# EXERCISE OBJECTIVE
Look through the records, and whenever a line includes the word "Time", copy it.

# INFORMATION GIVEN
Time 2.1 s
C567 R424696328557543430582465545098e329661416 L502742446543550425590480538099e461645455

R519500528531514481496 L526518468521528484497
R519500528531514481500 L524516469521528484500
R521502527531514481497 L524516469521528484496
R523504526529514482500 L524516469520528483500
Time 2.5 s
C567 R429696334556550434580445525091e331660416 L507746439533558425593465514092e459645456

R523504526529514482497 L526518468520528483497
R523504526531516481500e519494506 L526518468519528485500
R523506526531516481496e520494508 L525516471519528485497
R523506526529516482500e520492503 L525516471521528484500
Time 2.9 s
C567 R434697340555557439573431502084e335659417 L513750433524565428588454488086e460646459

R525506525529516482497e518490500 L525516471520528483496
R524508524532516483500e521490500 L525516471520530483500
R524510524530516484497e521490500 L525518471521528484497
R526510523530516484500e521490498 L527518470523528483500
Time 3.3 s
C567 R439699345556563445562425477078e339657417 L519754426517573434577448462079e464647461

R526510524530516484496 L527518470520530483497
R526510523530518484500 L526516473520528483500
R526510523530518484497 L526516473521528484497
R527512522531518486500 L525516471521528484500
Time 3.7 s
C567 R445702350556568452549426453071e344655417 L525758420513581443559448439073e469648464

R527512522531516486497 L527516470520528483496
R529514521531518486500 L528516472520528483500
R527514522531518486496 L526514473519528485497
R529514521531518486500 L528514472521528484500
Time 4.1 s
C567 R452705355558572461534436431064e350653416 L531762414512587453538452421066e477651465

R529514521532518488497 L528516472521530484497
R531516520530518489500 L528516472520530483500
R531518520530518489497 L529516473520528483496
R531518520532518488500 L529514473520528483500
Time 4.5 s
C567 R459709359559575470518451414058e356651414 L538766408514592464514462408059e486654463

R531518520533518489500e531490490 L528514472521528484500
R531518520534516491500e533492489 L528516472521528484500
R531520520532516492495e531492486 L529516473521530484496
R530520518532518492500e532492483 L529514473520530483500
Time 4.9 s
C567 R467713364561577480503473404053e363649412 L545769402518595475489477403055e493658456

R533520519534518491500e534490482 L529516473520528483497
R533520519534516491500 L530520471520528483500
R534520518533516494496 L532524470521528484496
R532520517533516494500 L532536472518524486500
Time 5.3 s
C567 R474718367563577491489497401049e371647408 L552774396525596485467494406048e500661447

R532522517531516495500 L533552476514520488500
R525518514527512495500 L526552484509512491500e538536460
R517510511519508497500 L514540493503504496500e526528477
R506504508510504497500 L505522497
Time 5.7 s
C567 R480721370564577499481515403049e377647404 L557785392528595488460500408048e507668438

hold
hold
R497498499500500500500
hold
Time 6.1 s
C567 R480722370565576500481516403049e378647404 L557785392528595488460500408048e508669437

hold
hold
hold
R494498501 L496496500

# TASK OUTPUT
Time 2.1 s
Time 2.5 s
Time 2.9 s
Time 3.3 s
Time 3.7 s
Time 4.1 s
Time 4.5 s
Time 4.9 s
Time 5.3 s
Time 5.7 s
Time 6.1 s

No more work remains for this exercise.